There are two triangles ABC and XYZ, ABC congruent to XYZ. XYZ is out side of ABC. Suppose D is mid point AX, E midpoint BY, and F midpoint CZ. Prove D, E, F is colinear.

It is because I can form a parallelogram which can be proven easier... If one of the triangles is rotated other than 180 degrees then the contradicting proof is done by the distance formula for the midpoints in which they are not collinear when rotated other than 180 degrees.

Without loss of generality, let triangle XYZ be rotated 180 degrees. We will be able to form a parallelogram AYXB for easier proving.
(This also work with other figures as long as one of the traingles is rotated 180 degrees.)

By coordinates:
Let B = (0,0), A = ((x(1), y(1)), C = (x(2), 0), Z = (x(3), y(1)), X = (x(4),0), and Y = (x(5), y(1)).
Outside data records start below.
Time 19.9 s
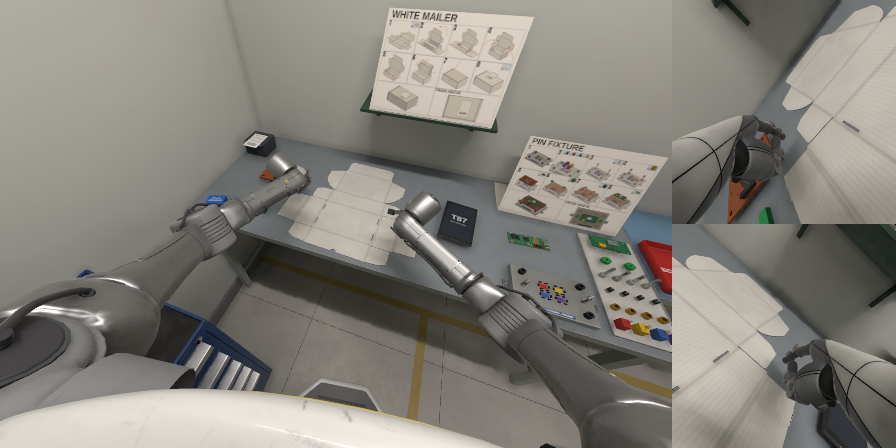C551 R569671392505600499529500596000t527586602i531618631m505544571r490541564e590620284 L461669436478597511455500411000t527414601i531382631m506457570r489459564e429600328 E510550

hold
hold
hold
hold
Suppose we find D, E, and F.
D = ([x(1) + x(4)]/2, y(1)/2)
E = (x(5)/2, y(1)/2)
F = ([x(3)+x(2)]/2, y(1)/2)

By distance formula:
DE = [x(1) + x(4) - x(5)]/2
EF = [x(5) - x(3) - x(2)]/2
DF = [x(3) + x(2) - x(1) - x(4)]/2

Note that the points D, E, and F are coinciding because the diagonals AX and BY share the same midpoint as well as the segments AX and CZ which implies that DE + EF + DF = 2DF = 0. By segment addition postulate, the points are collinear and at the same time coinciding.

P.S. I don't know how to type Latex. Also, I used this time the right correspondences compared to the earlier post.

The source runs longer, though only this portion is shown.